The answer to the often-debated question — Does money matter in providing a quality education? — is yes, according to a new report that reviewed research on the subject.

To someone not steeped in school reform debate, the answer might seem obvious: Of course money matters. High-quality teachers, resources and buildings take money. (Tangentially, would anybody listen to Bill Gates on school reform if he weren’t a billionaire?)

Yet it has become popular among some school reformers to argue that money isn’t really the issue. They say that public spending on education has risen dramatically in recent decades but that the United States has still fallen behind other countries on international assessments.

This argument (which ignores the fact that American students in low-poverty schools score as high as any other country on those international exams) is, not surprisingly, offered up when education budgets are slashed as they are now across the country, including in the Washington region. (Florida Gov. Rick Scott (R) said last fall to justify cuts: “We’re spending a lot of money on education, and when you look at the results, it’s not great.)

Bruce Baker, a professor in the Graduate School of Education at Rutgers University in New Jersey, reviewed research on the subject. In this report released Friday by the nonprofit Albert Shanker Institute in Washington, concluded that money matters in improving the quality of schools in several important ways.

Of course, money by itself is not the answer (there is no single answer to improving schools). And it’s not just how much money is spent but how it is spent. But the argument that money doesn’t matter and that across-the-board budget cuts won’t hurt student outcomes are not based in any evidence, Baker found.

Baker looked at evidence through the prism of these questions:

*Are differences in aggregate school funding associated with differences in short- and long-term measured outcomes?

*Are differences in access to specific schooling programs or resources — such as smaller classes, high salaries and instructional materials --associated with differences in measured outcomes?

*Do substantive and sustained reforms to state school finance systems, including raising the level of funding or redistributing money more equitably, lead to improvements in the level or distribution of student outcomes?

The answer to each is yes, he said.

Baker traces the origins of the counterargument (that money doesn’t matter) to a study by Stanford University researcher Eric Hanushek in 1986 that concluded, “There appears to be no strong or systematic relationship between school expenditures and student performance.”

Baker writes: “This single quote, now divorced entirely from the soundly refuted analyses on which it was based, remains a mantra for those wishing to deny that increased funding for schools is a viable option for improving school quality.”

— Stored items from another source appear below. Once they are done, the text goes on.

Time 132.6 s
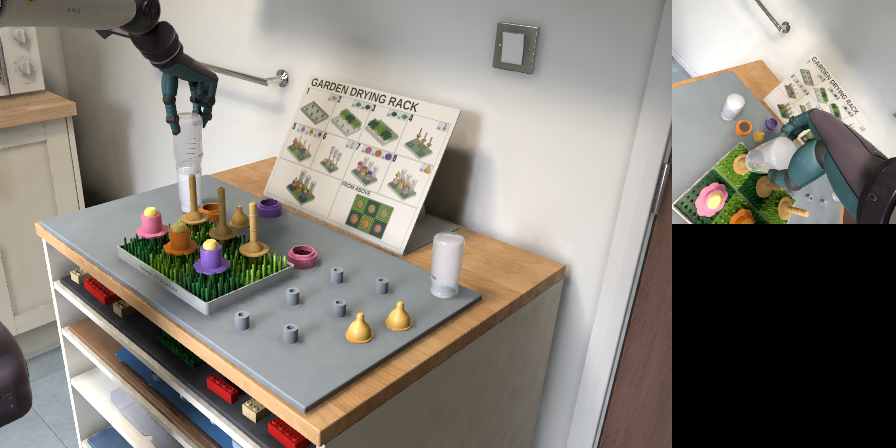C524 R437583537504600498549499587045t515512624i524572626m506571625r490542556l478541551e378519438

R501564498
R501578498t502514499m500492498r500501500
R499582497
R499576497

More recent attempts to dismiss the importance of funding in making schools better have connected increased spending to stagnant standardized test scores. But this argument is terribly weak.

For one, overall student achievement on the National Assessment of Educational Progress, sometimes called the nation’s report card, shows that scores for subgroups such as African American students actually rose over time as school spending increased and achievement gaps narrowed.

None of this means that a lot of money is not wasted and could be put to better use. It is and it could. That’s not the same as saying money doesn’t matter. That the issue has been debated for so long is bizarre.